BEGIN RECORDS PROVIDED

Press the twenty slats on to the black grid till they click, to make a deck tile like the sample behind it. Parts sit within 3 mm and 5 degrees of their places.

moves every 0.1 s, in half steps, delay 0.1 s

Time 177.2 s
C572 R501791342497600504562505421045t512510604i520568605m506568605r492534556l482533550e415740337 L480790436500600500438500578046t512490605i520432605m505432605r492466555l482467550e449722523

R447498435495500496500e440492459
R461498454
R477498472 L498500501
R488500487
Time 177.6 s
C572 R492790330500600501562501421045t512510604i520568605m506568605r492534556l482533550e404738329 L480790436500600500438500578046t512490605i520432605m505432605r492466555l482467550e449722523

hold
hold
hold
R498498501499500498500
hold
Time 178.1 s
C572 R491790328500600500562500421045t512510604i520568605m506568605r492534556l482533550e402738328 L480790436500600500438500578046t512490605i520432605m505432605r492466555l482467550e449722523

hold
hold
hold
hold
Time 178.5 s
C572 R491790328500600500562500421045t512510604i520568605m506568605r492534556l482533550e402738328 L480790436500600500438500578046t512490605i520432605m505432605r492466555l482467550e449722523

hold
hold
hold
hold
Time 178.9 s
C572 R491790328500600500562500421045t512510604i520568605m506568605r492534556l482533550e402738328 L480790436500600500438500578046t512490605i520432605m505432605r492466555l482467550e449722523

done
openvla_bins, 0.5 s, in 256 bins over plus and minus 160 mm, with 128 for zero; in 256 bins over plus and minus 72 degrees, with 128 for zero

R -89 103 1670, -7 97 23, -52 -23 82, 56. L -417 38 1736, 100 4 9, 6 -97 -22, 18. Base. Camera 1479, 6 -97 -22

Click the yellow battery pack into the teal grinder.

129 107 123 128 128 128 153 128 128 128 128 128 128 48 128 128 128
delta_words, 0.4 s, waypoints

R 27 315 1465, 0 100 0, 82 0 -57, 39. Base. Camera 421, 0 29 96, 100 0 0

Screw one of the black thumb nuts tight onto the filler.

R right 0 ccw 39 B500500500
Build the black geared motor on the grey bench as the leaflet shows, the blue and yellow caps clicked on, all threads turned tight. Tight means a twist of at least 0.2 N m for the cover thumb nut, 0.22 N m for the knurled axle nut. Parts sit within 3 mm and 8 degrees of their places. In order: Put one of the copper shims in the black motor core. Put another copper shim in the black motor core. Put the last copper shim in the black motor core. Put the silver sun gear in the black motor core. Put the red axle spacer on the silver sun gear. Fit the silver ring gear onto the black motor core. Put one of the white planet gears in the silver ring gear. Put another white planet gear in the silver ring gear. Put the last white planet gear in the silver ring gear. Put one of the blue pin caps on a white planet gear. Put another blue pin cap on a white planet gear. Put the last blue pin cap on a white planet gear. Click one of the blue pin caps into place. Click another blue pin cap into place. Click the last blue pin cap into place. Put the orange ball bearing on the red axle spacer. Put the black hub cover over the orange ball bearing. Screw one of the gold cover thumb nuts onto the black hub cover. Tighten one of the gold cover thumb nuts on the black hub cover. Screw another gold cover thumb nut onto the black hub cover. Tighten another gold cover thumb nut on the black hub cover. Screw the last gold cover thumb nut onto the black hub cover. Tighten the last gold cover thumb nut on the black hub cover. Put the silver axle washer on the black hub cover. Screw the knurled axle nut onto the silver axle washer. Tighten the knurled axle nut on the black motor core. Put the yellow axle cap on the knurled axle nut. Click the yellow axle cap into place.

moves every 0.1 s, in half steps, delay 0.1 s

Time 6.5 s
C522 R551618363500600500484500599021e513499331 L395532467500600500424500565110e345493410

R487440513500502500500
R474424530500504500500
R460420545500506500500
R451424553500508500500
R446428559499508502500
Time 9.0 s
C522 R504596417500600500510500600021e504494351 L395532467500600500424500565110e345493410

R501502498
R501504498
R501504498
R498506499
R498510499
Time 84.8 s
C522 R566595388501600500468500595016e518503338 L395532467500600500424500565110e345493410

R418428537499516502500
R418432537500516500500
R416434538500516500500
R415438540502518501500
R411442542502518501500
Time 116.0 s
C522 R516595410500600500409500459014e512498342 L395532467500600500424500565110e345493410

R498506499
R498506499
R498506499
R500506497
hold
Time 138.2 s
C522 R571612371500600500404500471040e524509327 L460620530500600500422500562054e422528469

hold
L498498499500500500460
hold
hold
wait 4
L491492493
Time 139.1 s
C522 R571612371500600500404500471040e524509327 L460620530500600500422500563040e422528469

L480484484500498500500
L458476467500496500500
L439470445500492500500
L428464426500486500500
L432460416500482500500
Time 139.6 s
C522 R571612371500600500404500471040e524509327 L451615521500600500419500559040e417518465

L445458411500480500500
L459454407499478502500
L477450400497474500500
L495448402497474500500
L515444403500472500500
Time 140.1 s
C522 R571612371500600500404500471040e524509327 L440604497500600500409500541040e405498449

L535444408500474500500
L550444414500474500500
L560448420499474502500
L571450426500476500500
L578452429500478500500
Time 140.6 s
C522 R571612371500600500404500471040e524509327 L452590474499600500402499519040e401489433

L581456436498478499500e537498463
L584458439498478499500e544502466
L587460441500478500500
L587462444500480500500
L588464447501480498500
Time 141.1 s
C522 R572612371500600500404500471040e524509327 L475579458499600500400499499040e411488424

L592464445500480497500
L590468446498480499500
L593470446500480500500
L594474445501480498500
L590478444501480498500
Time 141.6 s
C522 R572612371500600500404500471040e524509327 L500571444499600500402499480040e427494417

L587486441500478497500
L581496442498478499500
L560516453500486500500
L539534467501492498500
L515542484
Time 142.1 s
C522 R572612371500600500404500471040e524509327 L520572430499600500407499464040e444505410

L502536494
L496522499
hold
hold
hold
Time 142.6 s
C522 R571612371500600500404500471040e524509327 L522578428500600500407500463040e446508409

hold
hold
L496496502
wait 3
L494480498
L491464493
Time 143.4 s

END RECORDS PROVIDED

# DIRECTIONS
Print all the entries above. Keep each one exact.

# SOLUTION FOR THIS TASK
Press the twenty slats on to the black grid till they click, to make a deck tile like the sample behind it. Parts sit within 3 mm and 5 degrees of their places.

moves every 0.1 s, in half steps, delay 0.1 s

Time 177.2 s
C572 R501791342497600504562505421045t512510604i520568605m506568605r492534556l482533550e415740337 L480790436500600500438500578046t512490605i520432605m505432605r492466555l482467550e449722523

R447498435495500496500e440492459
R461498454
R477498472 L498500501
R488500487
Time 177.6 s
C572 R492790330500600501562501421045t512510604i520568605m506568605r492534556l482533550e404738329 L480790436500600500438500578046t512490605i520432605m505432605r492466555l482467550e449722523

hold
hold
hold
R498498501499500498500
hold
Time 178.1 s
C572 R491790328500600500562500421045t512510604i520568605m506568605r492534556l482533550e402738328 L480790436500600500438500578046t512490605i520432605m505432605r492466555l482467550e449722523

hold
hold
hold
hold
Time 178.5 s
C572 R491790328500600500562500421045t512510604i520568605m506568605r492534556l482533550e402738328 L480790436500600500438500578046t512490605i520432605m505432605r492466555l482467550e449722523

hold
hold
hold
hold
Time 178.9 s
C572 R491790328500600500562500421045t512510604i520568605m506568605r492534556l482533550e402738328 L480790436500600500438500578046t512490605i520432605m505432605r492466555l482467550e449722523

done
openvla_bins, 0.5 s, in 256 bins over plus and minus 160 mm, with 128 for zero; in 256 bins over plus and minus 72 degrees, with 128 for zero

R -89 103 1670, -7 97 23, -52 -23 82, 56. L -417 38 1736, 100 4 9, 6 -97 -22, 18. Base. Camera 1479, 6 -97 -22

Click the yellow battery pack into the teal grinder.

129 107 123 128 128 128 153 128 128 128 128 128 128 48 128 128 128
delta_words, 0.4 s, waypoints

R 27 315 1465, 0 100 0, 82 0 -57, 39. Base. Camera 421, 0 29 96, 100 0 0

Screw one of the black thumb nuts tight onto the filler.

R right 0 ccw 39 B500500500
Build the black geared motor on the grey bench as the leaflet shows, the blue and yellow caps clicked on, all threads turned tight. Tight means a twist of at least 0.2 N m for the cover thumb nut, 0.22 N m for the knurled axle nut. Parts sit within 3 mm and 8 degrees of their places. In order: Put one of the copper shims in the black motor core. Put another copper shim in the black motor core. Put the last copper shim in the black motor core. Put the silver sun gear in the black motor core. Put the red axle spacer on the silver sun gear. Fit the silver ring gear onto the black motor core. Put one of the white planet gears in the silver ring gear. Put another white planet gear in the silver ring gear. Put the last white planet gear in the silver ring gear. Put one of the blue pin caps on a white planet gear. Put another blue pin cap on a white planet gear. Put the last blue pin cap on a white planet gear. Click one of the blue pin caps into place. Click another blue pin cap into place. Click the last blue pin cap into place. Put the orange ball bearing on the red axle spacer. Put the black hub cover over the orange ball bearing. Screw one of the gold cover thumb nuts onto the black hub cover. Tighten one of the gold cover thumb nuts on the black hub cover. Screw another gold cover thumb nut onto the black hub cover. Tighten another gold cover thumb nut on the black hub cover. Screw the last gold cover thumb nut onto the black hub cover. Tighten the last gold cover thumb nut on the black hub cover. Put the silver axle washer on the black hub cover. Screw the knurled axle nut onto the silver axle washer. Tighten the knurled axle nut on the black motor core. Put the yellow axle cap on the knurled axle nut. Click the yellow axle cap into place.

moves every 0.1 s, in half steps, delay 0.1 s

Time 6.5 s
C522 R551618363500600500484500599021e513499331 L395532467500600500424500565110e345493410

R487440513500502500500
R474424530500504500500
R460420545500506500500
R451424553500508500500
R446428559499508502500
Time 9.0 s
C522 R504596417500600500510500600021e504494351 L395532467500600500424500565110e345493410

R501502498
R501504498
R501504498
R498506499
R498510499
Time 84.8 s
C522 R566595388501600500468500595016e518503338 L395532467500600500424500565110e345493410

R418428537499516502500
R418432537500516500500
R416434538500516500500
R415438540502518501500
R411442542502518501500
Time 116.0 s
C522 R516595410500600500409500459014e512498342 L395532467500600500424500565110e345493410

R498506499
R498506499
R498506499
R500506497
hold
Time 138.2 s
C522 R571612371500600500404500471040e524509327 L460620530500600500422500562054e422528469

hold
L498498499500500500460
hold
hold
wait 4
L491492493
Time 139.1 s
C522 R571612371500600500404500471040e524509327 L460620530500600500422500563040e422528469

L480484484500498500500
L458476467500496500500
L439470445500492500500
L428464426500486500500
L432460416500482500500
Time 139.6 s
C522 R571612371500600500404500471040e524509327 L451615521500600500419500559040e417518465

L445458411500480500500
L459454407499478502500
L477450400497474500500
L495448402497474500500
L515444403500472500500
Time 140.1 s
C522 R571612371500600500404500471040e524509327 L440604497500600500409500541040e405498449

L535444408500474500500
L550444414500474500500
L560448420499474502500
L571450426500476500500
L578452429500478500500
Time 140.6 s
C522 R571612371500600500404500471040e524509327 L452590474499600500402499519040e401489433

L581456436498478499500e537498463
L584458439498478499500e544502466
L587460441500478500500
L587462444500480500500
L588464447501480498500
Time 141.1 s
C522 R572612371500600500404500471040e524509327 L475579458499600500400499499040e411488424

L592464445500480497500
L590468446498480499500
L593470446500480500500
L594474445501480498500
L590478444501480498500
Time 141.6 s
C522 R572612371500600500404500471040e524509327 L500571444499600500402499480040e427494417

L587486441500478497500
L581496442498478499500
L560516453500486500500
L539534467501492498500
L515542484
Time 142.1 s
C522 R572612371500600500404500471040e524509327 L520572430499600500407499464040e444505410

L502536494
L496522499
hold
hold
hold
Time 142.6 s
C522 R571612371500600500404500471040e524509327 L522578428500600500407500463040e446508409

hold
hold
L496496502
wait 3
L494480498
L491464493
Time 143.4 s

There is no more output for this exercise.